Die freiwillige Analyse der Kontoinformationen ist für Verbraucher kostenlos, betont die Schufa, und der Kunde muss ihr ganz explizit einen Auftrag dazu erteilen.
Im Zuge der Änderungen bei der zweiten EU-Zahlungsdiensterichtlinie (kurz PSD2) dürfen bestimmte von der BaFin-lizensierte Unternehmen, wie z.B. finAPI GmbH, eine Tochter der Schufa, sich die Konten auf Basis dieser expliziten Zustimmung anschauen, Dazu muss der Kunde sein Login für das Online-Banking verraten.
Die Schufa (in unserem Beispiel) analysiert die "bonitätsrelevanten Daten" und übermittelt anschließend ausschließlich das Ergebnis an das Unternehmen, beispielsweise den Mobilfunkanbieter. Der kann (aber muss nicht) dann neu drüber nachdenken, ob er den Kunden doch annehmen möchte. Die Kontendetails "sieht" nur die Firma finAPI, der Mobilfunkanbieter (also hier o2) erfährt davon nichts.
Im Augenblick ist das nur ein Test, aber später plant die Schufa das allen Unternehmen anzubieten, die so "wacklige Kunden" besser beurteilen können.
Und der Datenschutz?
Verbraucher- und Datenschützer sind in heller Aufregung.
"Die Kontoschnüffelei der Schufa ist nicht akzeptabel", kritisierte Klaus Müller, Vorstand des Verbraucherzentrale Bundesverbands. "Eine solch tiefe Datenauswertung der Kontobewegungen für Scoringzwecke erlaubt Rückschlüsse auf Persönlichkeit, wirtschaftlichen Status und selbst politische Orientierungen der Kunden und führt damit letztlich zum vollkommen durchleuchteten Verbraucher." Man prüfe rechtliche Schritte für den Fall, dass die Schufa diese Pläne umsetzt.
Aus seiner Sicht werde das Problem nicht dadurch gelöst, dass Verbraucher freiwillig zustimmen müssen. Es sei nicht davon auszugehen, dass Auskunfteien Verbraucher explizit auf die Tragweite dieses Zugriffs hinweisen werden - sondern das eher im Kleingedruckten der Datenschutzbestimmungen verstecken, sagte Müller.

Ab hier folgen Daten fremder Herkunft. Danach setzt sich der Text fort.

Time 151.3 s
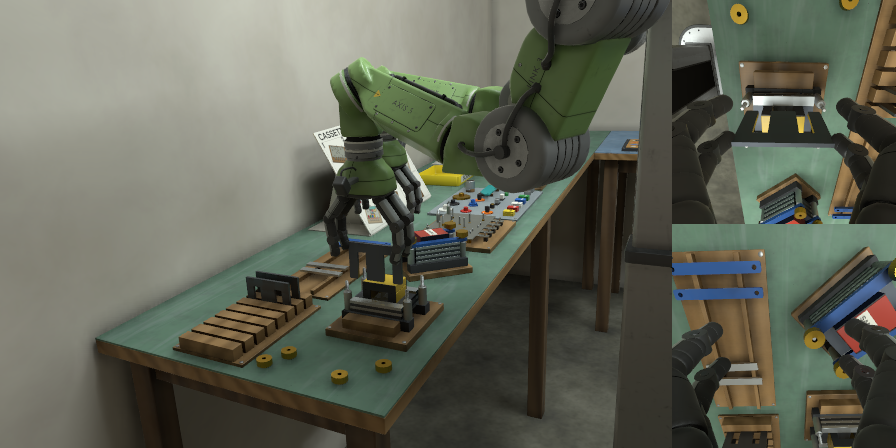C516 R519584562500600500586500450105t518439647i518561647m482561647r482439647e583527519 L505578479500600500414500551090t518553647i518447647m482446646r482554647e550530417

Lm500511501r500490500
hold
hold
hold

Die Schufa argumentierte, mit der freiwilligen Daten-Speicherung könne der Verbraucher weitere zukünftige Kontozugriffe durch Dritte vermeiden und seine Daten dennoch für ihn vorteilhaft in eine Schufa-Bonitätsbewertung einfließen lassen. Die Kontoanalyse finde nur einmal bei der Schufa statt. Die gespeicherten Kontodaten beschränken sich nach Auskunft des Unternehmens ausschließlich auf relevanten Daten zur Bonitätsbewertung und Betrugsbekämpfung.
Justizministerium hat Fragen
Ein Sprecher des Bundesjustizministeriums sagte, dieses neue Geschäftsmodell werfe rechtliche Fragen auf. Daher werde sich das Ministerium, das davon erst jetzt erfahren habe, dies "genau anschauen". Schließlich gehe es hier um "besonders sensible Daten" und die Verbraucher müssten stets in der Lage sein zu verstehen, wofür sie jeweils ihre Einwilligung erteilen.

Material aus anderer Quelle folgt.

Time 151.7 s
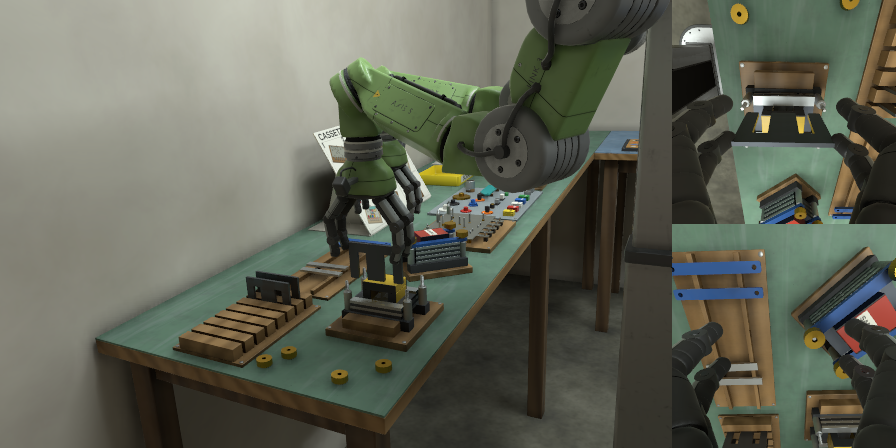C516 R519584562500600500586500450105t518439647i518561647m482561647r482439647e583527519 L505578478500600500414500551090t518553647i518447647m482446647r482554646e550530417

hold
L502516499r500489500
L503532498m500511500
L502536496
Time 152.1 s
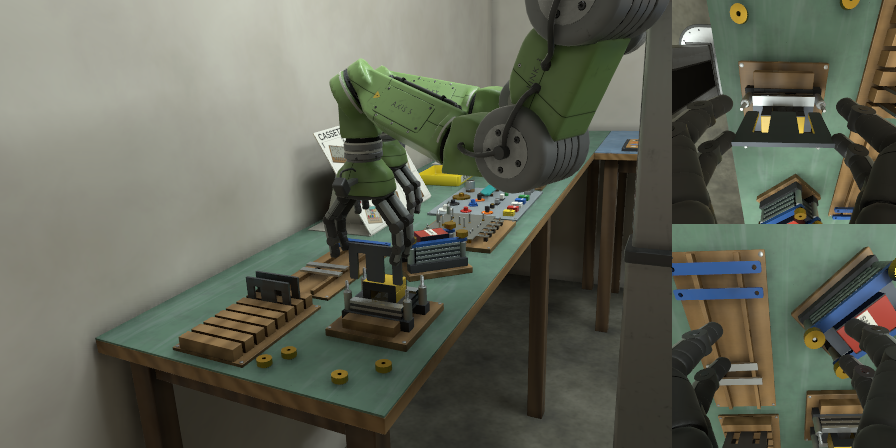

Seit Einführung der Zweiten EU-Zahlungsdiensterichtlinie (PSD2) ist es möglich, dass sogenannte Kontoinformationsdienste Einblick auf Konten bekommen können. Voraussetzung ist, dass der Kunde dem zustimmt. Die Schufa hatte Ende Dezember 2018 den Münchner Kontoinformationsdienst finAPI GmbH gekauft.
Update: Telefonica/o2 hat den Test noch am Freitag Abend für beendet erklärt.